在愚人节中,教会人员除了对下层教士和男童进行“加冕”之外,也会对驴进行加冕,并举行与驴相关的各种庆祝活动,例如中世纪法兰西的鲁昂、桑斯地区就曾举行以驴为主角的游行仪式。关于驴节的举行不只发生在街道,有时也发生在教堂内部。教职人员在节日当天集聚教堂,将祭祀用的被子披在驴的身上,对其进行“加冕”。之后,为了进一步增加节日的戏谑效果,教堂内的人们还会对着这头被“加冕”的驴进行祈祷。

在13世纪桑斯主教编写的日课经中,还有邀请人们通过对驴的叫声的模仿,向驴致敬的内容。在加冕仪式的狂欢活动中,普通民众和下层教士加冕成王,模仿国王及主教的行为进行管理,实际上也代表着一种“颠倒”。
这种狂欢性的颠倒不仅体现在职位上,而且还体现在狂欢节庆期间的服饰和食品上。在中世纪,服饰是区分性别、年龄以及身份地位的重要手段。然而,这种界限在狂欢节中被彻底打破。在节日期间,人们反穿、串穿衣服的行为屡见不鲜。塞巴斯蒂安·弗兰克就曾在1534年提及狂欢节中人们穿着混乱的现象:“男人将女人的‘裙子’穿在身上,而女人则穿着男人的衣服,看上去十分怪异”。

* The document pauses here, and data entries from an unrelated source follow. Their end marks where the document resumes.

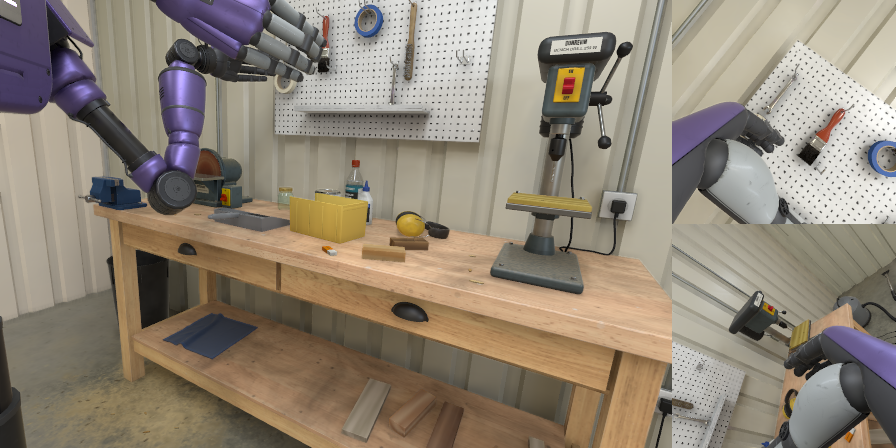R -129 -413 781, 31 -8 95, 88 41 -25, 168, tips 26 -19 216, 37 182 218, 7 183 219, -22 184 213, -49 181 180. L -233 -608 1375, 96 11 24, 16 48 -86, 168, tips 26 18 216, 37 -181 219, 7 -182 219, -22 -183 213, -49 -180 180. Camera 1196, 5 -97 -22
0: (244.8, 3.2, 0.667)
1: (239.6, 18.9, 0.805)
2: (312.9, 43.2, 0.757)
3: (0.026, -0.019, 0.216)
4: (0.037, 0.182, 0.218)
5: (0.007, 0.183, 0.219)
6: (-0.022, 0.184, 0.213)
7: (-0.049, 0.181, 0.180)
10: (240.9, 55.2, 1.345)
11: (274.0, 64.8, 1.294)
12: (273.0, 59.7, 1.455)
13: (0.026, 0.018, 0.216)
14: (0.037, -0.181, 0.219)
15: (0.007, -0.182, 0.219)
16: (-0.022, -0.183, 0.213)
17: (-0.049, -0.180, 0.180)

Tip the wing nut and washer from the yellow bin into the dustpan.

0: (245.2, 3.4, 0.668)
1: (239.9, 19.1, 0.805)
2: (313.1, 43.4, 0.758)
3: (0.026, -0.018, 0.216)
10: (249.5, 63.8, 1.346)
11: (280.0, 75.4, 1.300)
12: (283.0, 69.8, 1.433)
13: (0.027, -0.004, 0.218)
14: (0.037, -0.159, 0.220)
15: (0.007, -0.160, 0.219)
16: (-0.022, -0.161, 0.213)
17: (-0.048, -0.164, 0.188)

1605年,一首关于狂欢节的歌曲中也唱道:“这个山头,男扮女装,那个山头,女扮男装”。除了男女服饰穿着上的混乱之外,还有年轻人穿老人的衣服、贵族扮农民、农妇摇身变成贵妇人等行为。威尼斯的贵族桑努托日记中的内容就为这一观点提供了最好的注脚:“不少人会穿上标志着贵族身份的酒红色天鹅绒长袍,并将仿照总督服装样式制作的装饰物戴在身上,此外,还有人模仿政府大总管挂上金色的项链”。
食品价格乱套也是狂欢节的另一重要特色。在这期间,商品的价格的贵贱秩序被颠倒过来,例如在标志着罗芒狂欢节的圣布莱兹节里,就是这样一番情景:“葡萄酒和甜食的价格低廉得几乎等于分文不取,而熏鲱鱼却贵得无人敢于问津”。
而且因为节日持续时间非常短暂,“奥克西塔尼的这个地方似乎一夜之间就变成了一个安乐之乡,最要紧的事就是吃,连古堡都是用甜点制作的。”在狂欢节期间,所有的消费都极尽奢华之能事,任何地方都“无法无天”。